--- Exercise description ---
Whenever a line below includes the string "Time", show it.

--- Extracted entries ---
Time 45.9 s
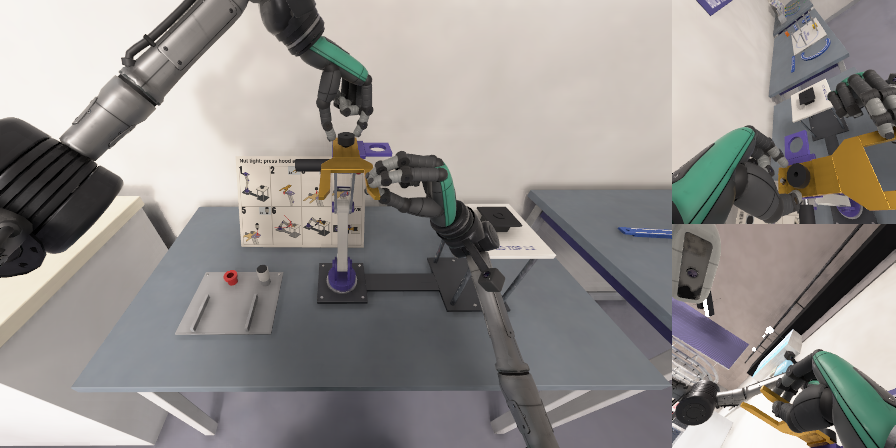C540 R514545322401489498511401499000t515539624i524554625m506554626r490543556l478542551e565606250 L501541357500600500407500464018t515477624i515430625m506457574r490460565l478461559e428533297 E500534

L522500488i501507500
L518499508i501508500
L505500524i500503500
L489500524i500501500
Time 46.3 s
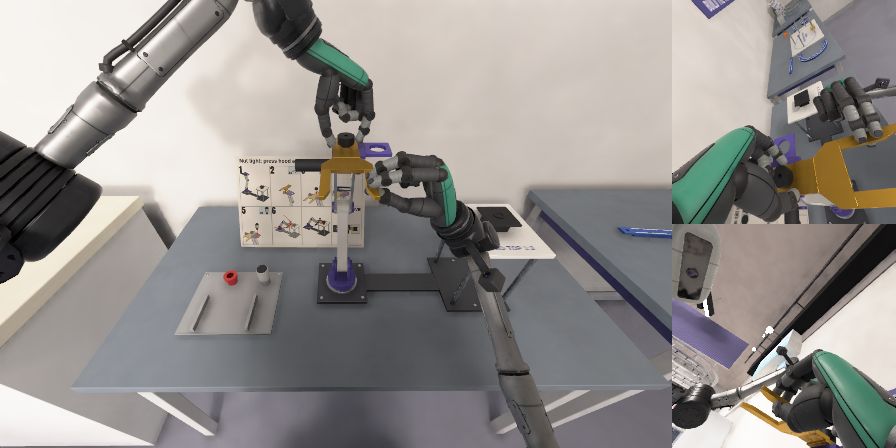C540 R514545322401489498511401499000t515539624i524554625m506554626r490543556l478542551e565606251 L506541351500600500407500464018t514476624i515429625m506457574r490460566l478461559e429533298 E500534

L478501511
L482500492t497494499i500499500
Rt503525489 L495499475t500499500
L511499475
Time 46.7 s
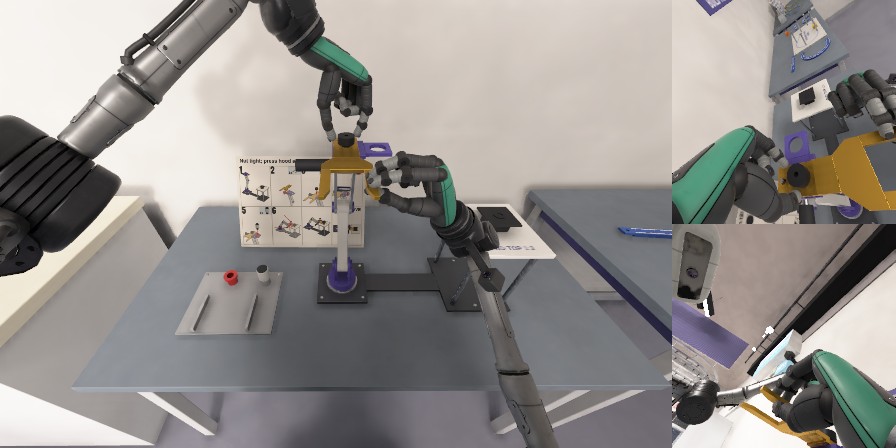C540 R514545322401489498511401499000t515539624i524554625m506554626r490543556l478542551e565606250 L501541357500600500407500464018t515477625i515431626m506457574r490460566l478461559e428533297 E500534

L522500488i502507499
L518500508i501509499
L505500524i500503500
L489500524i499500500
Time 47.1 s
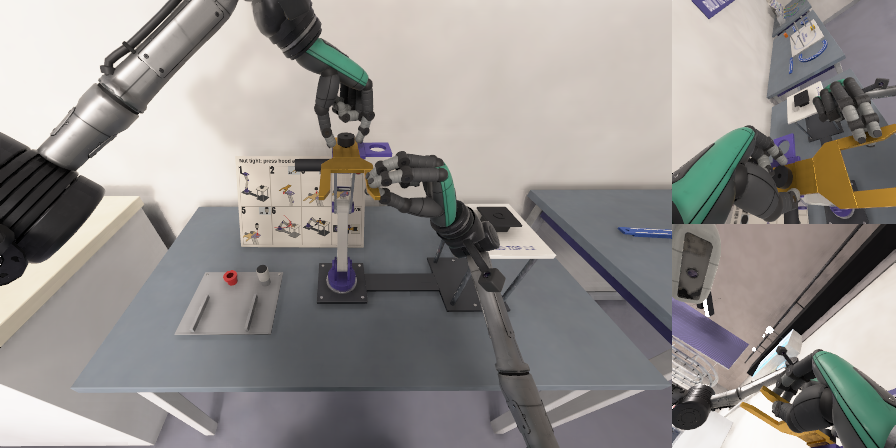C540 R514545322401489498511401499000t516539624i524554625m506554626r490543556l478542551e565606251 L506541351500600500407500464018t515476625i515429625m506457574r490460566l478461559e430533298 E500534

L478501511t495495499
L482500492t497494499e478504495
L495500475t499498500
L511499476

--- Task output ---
Time 45.9 s
Time 46.3 s
Time 46.7 s
Time 47.1 s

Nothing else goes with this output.